EMT is a process by which epithelial cells undergo changes into mesenchymal cells, which are usually associated with cancer aggressiveness.[27, 39] EMT is often induced by epigenetic reprogramming mediated by EMT-inducing transcription factors, such as Twist, Snail, Slug and Zeb1.[39] A previous study reported significant nuclear localization of Twist and Slug in the mesenchymal tumor area of GS samples, suggesting that GS is associated with EMT.[40] Notably, the MAPK signaling, phosphatidylinositol/calcium signaling and focal adhesion/tight junction pathways, which are significantly altered in GS cases (Figure 2a), are known to cooperate in the initiation and progression of EMT.[41, 42] In addition, losses or mutations in the TP53 gene were previously shown to correlate with the activation of EMT reprogramming as well as increased stem cell properties by modulating microRNAs.[43] Therefore, TP53 mutations induce the epigenetic reprograming of EMT genes, which could be the molecular mechanism of the mesenchymal differentiation, increased aggressiveness and poor prognosis of GS.

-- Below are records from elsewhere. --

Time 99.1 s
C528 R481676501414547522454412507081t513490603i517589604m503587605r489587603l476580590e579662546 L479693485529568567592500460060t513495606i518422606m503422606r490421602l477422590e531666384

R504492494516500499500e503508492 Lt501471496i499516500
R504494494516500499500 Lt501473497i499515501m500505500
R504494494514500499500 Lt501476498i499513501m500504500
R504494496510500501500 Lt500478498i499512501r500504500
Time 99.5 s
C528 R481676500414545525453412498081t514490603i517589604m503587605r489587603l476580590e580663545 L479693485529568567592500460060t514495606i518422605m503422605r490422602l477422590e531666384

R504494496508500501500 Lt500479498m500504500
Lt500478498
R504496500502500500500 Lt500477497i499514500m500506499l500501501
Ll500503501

In addition to the roles of TP53 mutations in the development of GS via mesenchymal differentiation, our data suggested that TP53 mutations were also associated with the treatment resistance of GS. We found two patients (#5 and #22) in whom TP53 mutations were only found in the recurrent GS samples by the WES analysis. However, the more sensitive droplet digital PCR method detected TP53 mutations in the preceding lesions, although the allele frequencies were very low. In these patients, most of the cells in preceding GS regions did not have TP53 mutations, suggesting that the development of the initial GS was not highly associated with TP53 mutations. However, minor clones with TP53 mutations survived after treatment and became one of major populations in the recurrent GS sample, suggesting that TP53 mutations were associated with treatment resistance.

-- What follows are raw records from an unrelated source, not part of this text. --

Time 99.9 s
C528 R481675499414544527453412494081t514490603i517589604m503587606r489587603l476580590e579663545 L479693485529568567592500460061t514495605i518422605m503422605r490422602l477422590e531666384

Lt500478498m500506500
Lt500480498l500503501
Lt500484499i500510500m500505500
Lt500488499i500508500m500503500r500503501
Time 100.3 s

In summary, our study provides the first understanding of the genomic alterations specific to GS and elucidates the relationship among predominant mutations of TP53, EMT process and poor prognosis in GS. These results shed light on the understanding of the pathogenesis and clinical characteristics of GS for future therapeutic applications.

Data deposition

The sequence reported in this paper has been deposited in the European Nucleotide Archive (accession no. PRJEB12063).